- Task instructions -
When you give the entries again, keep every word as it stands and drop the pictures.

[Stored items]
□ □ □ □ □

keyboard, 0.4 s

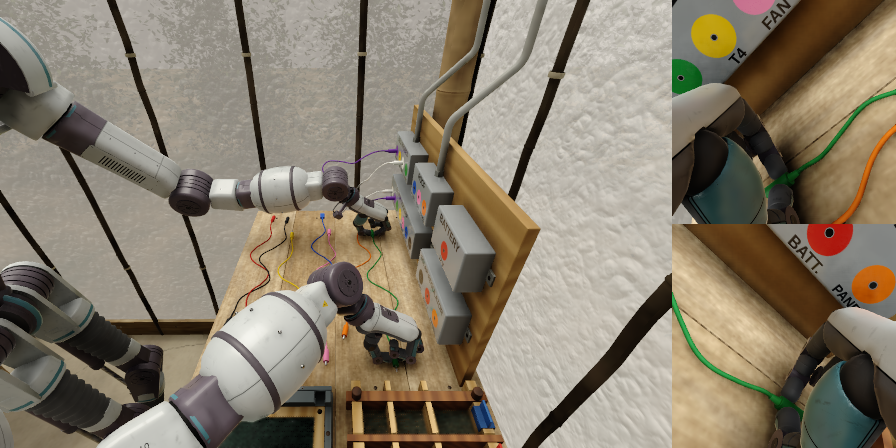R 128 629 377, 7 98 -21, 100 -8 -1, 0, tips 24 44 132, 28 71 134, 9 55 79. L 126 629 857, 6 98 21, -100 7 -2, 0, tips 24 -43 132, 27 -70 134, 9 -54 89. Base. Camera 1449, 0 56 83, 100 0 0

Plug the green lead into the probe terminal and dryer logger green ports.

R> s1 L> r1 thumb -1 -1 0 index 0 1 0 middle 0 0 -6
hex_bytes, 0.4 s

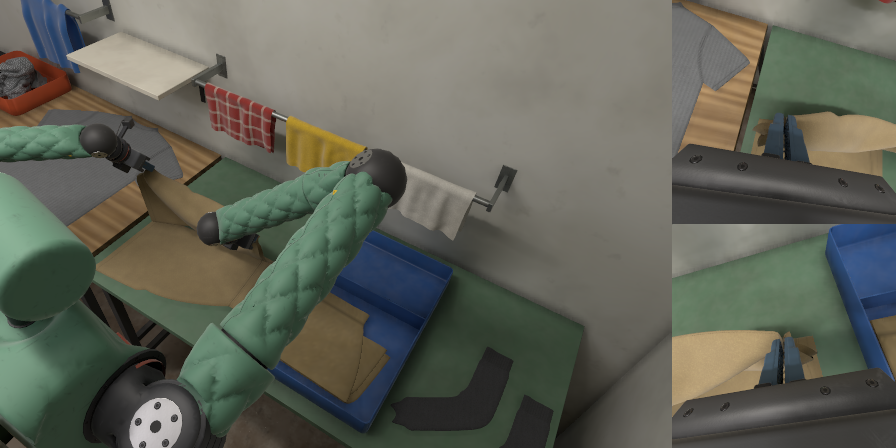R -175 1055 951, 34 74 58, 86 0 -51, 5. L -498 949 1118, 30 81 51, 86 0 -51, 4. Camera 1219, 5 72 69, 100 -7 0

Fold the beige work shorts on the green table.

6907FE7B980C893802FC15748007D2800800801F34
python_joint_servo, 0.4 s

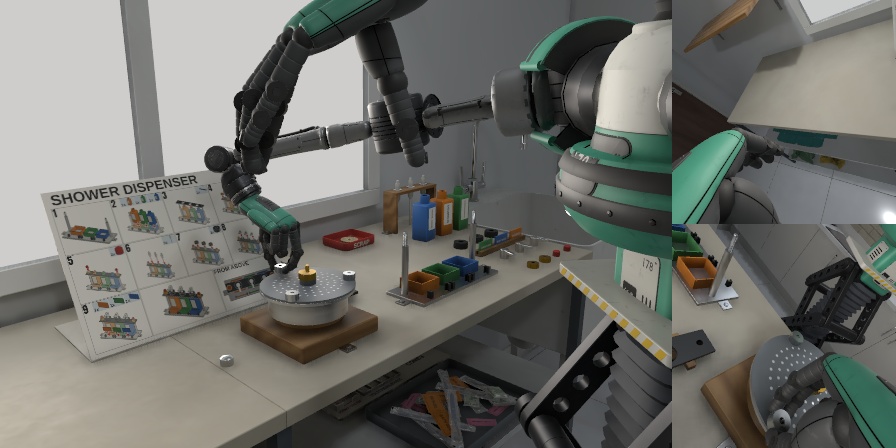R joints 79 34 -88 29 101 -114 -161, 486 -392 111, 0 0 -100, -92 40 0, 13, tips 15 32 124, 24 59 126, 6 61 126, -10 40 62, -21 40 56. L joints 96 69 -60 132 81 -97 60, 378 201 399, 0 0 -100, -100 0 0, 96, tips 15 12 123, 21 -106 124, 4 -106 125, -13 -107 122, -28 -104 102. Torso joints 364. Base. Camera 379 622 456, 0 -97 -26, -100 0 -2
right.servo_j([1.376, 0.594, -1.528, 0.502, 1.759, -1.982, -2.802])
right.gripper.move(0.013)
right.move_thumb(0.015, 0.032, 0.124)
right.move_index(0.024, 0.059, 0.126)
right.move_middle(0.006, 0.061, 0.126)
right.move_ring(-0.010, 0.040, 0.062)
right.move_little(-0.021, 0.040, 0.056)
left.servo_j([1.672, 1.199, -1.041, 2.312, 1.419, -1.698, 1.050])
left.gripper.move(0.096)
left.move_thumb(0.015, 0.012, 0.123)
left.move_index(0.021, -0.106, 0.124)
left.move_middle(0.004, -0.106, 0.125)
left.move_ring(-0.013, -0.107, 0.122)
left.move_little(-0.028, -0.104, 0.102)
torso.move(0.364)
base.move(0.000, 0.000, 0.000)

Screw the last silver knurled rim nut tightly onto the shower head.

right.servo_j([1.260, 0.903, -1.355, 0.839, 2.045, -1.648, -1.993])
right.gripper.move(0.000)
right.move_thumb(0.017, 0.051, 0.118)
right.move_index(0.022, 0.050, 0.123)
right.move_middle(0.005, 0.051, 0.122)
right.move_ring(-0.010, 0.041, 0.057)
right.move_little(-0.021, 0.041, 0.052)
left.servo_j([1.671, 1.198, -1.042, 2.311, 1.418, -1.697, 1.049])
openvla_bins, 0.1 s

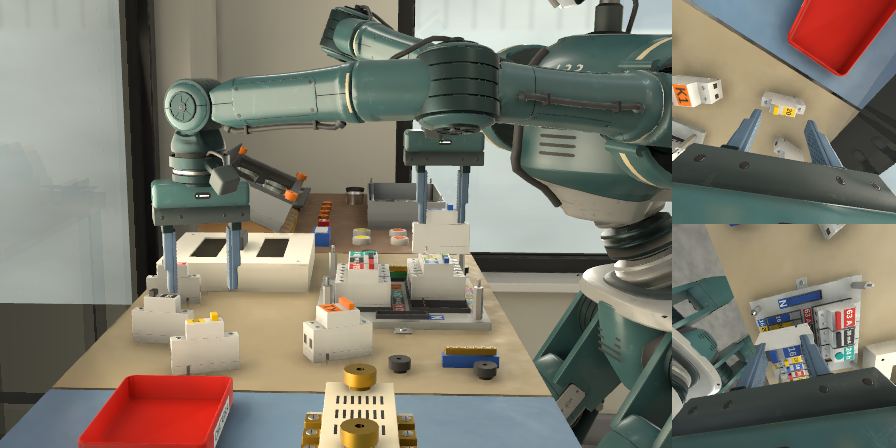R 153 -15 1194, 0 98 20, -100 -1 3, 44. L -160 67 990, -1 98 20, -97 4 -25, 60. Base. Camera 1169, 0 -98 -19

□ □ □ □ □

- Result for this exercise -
keyboard, 0.4 s

R 128 629 377, 7 98 -21, 100 -8 -1, 0, tips 24 44 132, 28 71 134, 9 55 79. L 126 629 857, 6 98 21, -100 7 -2, 0, tips 24 -43 132, 27 -70 134, 9 -54 89. Base. Camera 1449, 0 56 83, 100 0 0

Plug the green lead into the probe terminal and dryer logger green ports.

R> s1 L> r1 thumb -1 -1 0 index 0 1 0 middle 0 0 -6
hex_bytes, 0.4 s

R -175 1055 951, 34 74 58, 86 0 -51, 5. L -498 949 1118, 30 81 51, 86 0 -51, 4. Camera 1219, 5 72 69, 100 -7 0

Fold the beige work shorts on the green table.

6907FE7B980C893802FC15748007D2800800801F34
python_joint_servo, 0.4 s

R joints 79 34 -88 29 101 -114 -161, 486 -392 111, 0 0 -100, -92 40 0, 13, tips 15 32 124, 24 59 126, 6 61 126, -10 40 62, -21 40 56. L joints 96 69 -60 132 81 -97 60, 378 201 399, 0 0 -100, -100 0 0, 96, tips 15 12 123, 21 -106 124, 4 -106 125, -13 -107 122, -28 -104 102. Torso joints 364. Base. Camera 379 622 456, 0 -97 -26, -100 0 -2
right.servo_j([1.376, 0.594, -1.528, 0.502, 1.759, -1.982, -2.802])
right.gripper.move(0.013)
right.move_thumb(0.015, 0.032, 0.124)
right.move_index(0.024, 0.059, 0.126)
right.move_middle(0.006, 0.061, 0.126)
right.move_ring(-0.010, 0.040, 0.062)
right.move_little(-0.021, 0.040, 0.056)
left.servo_j([1.672, 1.199, -1.041, 2.312, 1.419, -1.698, 1.050])
left.gripper.move(0.096)
left.move_thumb(0.015, 0.012, 0.123)
left.move_index(0.021, -0.106, 0.124)
left.move_middle(0.004, -0.106, 0.125)
left.move_ring(-0.013, -0.107, 0.122)
left.move_little(-0.028, -0.104, 0.102)
torso.move(0.364)
base.move(0.000, 0.000, 0.000)

Screw the last silver knurled rim nut tightly onto the shower head.

right.servo_j([1.260, 0.903, -1.355, 0.839, 2.045, -1.648, -1.993])
right.gripper.move(0.000)
right.move_thumb(0.017, 0.051, 0.118)
right.move_index(0.022, 0.050, 0.123)
right.move_middle(0.005, 0.051, 0.122)
right.move_ring(-0.010, 0.041, 0.057)
right.move_little(-0.021, 0.041, 0.052)
left.servo_j([1.671, 1.198, -1.042, 2.311, 1.418, -1.697, 1.049])
openvla_bins, 0.1 s

R 153 -15 1194, 0 98 20, -100 -1 3, 44. L -160 67 990, -1 98 20, -97 4 -25, 60. Base. Camera 1169, 0 -98 -19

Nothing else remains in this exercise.